Mental Health-Care Access Focus of New ND Partnership
Tuesday, January 5, 2021
BISMARCK, N.D. -- North Dakota has long dealt with a shortage of access to mental health care in rural areas. But efforts are ramping up to make sure treatment is available in hard-to-reach places.
The University of North Dakota and Sanford Health are carving out a multi-phase project designed to provide more resources at a time when more people are feeling stress due to the pandemic.
Andrew McLean chairs the psychiatry department at the UND medical school. He said early efforts included a web page with helpful tips, along with phone assessments. He said future phases could involve a more robust way of ensuring that patients can visit with a provider virtually - potentially closing gaps in some areas.
"As you go into the western part of the state, whether it's mental-health providers or whether it's addiction counselors, there's a particular issue of finding providers there," McLean said.
But he warned there are still a lot of unknowns surrounding the next phases, including whether insurance companies would still allow exemptions for virtual visits as they have during the COVID-19 crisis. McLean also suggested more talks are needed on who would take charge in setting up a reliable portal for such services across the region.
McLean said he anticipates the demand for telemedicine for mental-health issues still will be around after the pandemic. But as the planning takes shape, he said they know they will always be up against a key barrier.

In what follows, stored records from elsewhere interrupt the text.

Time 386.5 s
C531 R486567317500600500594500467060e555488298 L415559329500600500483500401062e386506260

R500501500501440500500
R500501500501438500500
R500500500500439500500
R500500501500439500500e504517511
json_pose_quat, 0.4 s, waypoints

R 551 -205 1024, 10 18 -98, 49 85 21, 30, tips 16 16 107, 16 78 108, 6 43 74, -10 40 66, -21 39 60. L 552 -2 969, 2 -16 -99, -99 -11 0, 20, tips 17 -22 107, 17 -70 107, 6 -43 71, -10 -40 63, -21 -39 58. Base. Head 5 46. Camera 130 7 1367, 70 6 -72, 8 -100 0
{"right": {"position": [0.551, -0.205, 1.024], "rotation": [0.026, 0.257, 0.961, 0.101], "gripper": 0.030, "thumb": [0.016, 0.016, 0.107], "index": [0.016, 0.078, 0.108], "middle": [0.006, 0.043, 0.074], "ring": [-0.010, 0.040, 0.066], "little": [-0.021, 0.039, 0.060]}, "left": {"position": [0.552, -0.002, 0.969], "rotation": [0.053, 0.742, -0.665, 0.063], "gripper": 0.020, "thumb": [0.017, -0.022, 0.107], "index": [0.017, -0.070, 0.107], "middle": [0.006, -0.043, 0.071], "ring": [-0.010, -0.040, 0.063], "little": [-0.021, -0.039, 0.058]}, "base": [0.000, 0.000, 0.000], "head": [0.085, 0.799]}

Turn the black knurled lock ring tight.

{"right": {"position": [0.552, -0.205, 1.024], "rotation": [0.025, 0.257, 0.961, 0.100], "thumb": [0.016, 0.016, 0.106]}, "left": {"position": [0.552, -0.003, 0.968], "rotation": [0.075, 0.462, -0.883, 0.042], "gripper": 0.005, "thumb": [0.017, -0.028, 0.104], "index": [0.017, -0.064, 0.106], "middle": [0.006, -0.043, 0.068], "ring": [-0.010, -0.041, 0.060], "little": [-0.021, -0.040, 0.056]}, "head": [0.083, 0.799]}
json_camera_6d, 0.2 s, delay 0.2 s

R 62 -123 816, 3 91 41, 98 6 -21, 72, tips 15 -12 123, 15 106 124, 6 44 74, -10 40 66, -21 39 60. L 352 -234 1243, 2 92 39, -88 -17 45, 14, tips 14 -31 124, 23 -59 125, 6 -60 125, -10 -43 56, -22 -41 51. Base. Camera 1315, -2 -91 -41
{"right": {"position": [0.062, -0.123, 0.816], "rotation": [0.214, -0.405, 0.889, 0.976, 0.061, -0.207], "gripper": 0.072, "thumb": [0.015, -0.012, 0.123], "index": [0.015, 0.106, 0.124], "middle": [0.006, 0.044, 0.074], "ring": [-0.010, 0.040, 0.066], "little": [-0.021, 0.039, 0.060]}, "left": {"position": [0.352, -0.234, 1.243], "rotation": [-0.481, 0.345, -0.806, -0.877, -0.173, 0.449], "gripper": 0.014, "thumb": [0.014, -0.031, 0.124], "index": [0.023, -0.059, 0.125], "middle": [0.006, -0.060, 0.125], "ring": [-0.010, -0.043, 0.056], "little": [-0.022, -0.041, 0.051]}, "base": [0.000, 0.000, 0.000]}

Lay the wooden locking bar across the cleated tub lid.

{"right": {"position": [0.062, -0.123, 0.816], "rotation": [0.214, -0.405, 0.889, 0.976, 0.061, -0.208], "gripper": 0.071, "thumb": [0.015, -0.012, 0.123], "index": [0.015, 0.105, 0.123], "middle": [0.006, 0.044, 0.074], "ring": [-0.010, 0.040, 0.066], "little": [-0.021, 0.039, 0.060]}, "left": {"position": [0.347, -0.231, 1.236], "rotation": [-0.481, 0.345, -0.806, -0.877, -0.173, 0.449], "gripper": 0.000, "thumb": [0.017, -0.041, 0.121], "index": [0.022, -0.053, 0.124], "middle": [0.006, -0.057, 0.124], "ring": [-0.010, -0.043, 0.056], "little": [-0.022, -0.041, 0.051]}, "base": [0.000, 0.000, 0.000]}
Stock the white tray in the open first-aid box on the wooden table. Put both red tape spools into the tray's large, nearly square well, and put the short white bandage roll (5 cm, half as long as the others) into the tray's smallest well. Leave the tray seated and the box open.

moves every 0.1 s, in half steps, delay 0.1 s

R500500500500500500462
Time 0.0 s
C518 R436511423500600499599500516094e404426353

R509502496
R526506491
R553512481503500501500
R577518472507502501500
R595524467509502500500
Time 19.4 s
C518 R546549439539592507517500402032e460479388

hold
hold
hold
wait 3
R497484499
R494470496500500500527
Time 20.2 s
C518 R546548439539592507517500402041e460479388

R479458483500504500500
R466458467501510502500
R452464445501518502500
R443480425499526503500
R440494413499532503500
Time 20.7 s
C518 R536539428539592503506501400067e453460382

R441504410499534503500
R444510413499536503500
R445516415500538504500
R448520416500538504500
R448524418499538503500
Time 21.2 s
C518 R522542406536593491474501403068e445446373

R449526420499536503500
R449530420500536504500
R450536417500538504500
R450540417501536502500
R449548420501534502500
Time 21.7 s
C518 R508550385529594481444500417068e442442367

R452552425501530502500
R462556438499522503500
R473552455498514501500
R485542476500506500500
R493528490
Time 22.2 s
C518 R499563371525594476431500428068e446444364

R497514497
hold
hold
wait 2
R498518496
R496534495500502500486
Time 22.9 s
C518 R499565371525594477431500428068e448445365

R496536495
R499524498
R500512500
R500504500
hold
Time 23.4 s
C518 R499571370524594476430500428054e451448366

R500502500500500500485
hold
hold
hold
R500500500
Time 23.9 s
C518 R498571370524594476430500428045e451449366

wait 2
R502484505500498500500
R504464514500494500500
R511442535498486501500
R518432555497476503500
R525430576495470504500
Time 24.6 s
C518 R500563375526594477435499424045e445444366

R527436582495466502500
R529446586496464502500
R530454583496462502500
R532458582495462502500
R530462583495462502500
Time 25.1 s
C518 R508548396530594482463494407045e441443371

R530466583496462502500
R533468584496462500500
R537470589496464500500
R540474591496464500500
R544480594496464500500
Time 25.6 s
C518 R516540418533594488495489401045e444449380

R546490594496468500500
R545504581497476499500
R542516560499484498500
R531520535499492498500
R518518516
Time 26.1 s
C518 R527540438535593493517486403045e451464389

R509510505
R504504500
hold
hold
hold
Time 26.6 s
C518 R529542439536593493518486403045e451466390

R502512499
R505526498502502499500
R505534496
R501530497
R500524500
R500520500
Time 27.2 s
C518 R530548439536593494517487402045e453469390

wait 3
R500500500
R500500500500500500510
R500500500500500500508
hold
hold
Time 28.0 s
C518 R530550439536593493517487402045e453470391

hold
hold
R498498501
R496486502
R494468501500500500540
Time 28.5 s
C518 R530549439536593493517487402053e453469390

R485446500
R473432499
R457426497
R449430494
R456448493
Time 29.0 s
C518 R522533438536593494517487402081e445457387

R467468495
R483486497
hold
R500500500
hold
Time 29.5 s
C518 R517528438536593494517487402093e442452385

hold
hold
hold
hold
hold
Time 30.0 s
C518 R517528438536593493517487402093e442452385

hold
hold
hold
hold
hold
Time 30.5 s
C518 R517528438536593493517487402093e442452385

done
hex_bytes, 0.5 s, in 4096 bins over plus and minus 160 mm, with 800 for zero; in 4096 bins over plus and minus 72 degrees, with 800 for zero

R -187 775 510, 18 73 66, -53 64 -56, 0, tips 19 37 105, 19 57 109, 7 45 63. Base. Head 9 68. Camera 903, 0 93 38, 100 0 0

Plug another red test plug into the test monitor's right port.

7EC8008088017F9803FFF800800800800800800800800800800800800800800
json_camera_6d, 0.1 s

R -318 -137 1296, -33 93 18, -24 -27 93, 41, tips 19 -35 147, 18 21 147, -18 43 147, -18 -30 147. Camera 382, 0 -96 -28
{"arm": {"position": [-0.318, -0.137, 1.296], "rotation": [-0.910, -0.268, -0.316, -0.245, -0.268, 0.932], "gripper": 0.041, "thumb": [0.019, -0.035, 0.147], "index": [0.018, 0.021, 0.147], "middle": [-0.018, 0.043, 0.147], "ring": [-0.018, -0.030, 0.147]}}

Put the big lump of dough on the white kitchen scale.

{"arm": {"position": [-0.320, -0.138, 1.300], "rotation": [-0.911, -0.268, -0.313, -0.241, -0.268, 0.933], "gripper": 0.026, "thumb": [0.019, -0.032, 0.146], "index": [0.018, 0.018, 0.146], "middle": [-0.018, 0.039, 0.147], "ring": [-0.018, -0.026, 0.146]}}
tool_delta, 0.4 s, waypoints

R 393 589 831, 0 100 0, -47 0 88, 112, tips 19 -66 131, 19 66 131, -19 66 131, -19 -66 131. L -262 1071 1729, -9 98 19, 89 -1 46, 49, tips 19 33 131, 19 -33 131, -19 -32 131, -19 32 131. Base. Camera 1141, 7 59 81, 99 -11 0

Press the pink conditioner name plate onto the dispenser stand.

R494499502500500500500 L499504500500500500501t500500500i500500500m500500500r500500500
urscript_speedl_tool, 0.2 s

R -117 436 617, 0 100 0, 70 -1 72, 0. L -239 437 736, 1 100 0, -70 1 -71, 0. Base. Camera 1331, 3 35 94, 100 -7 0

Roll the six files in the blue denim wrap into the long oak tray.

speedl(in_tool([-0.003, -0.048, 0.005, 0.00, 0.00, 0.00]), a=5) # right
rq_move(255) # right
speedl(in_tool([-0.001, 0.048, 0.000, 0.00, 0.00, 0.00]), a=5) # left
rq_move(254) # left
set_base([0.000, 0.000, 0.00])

"I think we're never going to grow enough behavioral-health providers. So, I think what we'll be seeing is there will be a need for the ongoing virtual care - whether that will come from within the state if we have enough people to do that, or some of the companies from outside," he said.
Even before the partnership, McLean's team placed an emphasis on training resident psychiatrists in providing services for rural areas as another way of addressing service gaps. North Dakota's mental health-care needs became pronounced when the state saw a 57% increase in suicides between 1999 and 2016, which topped the nation.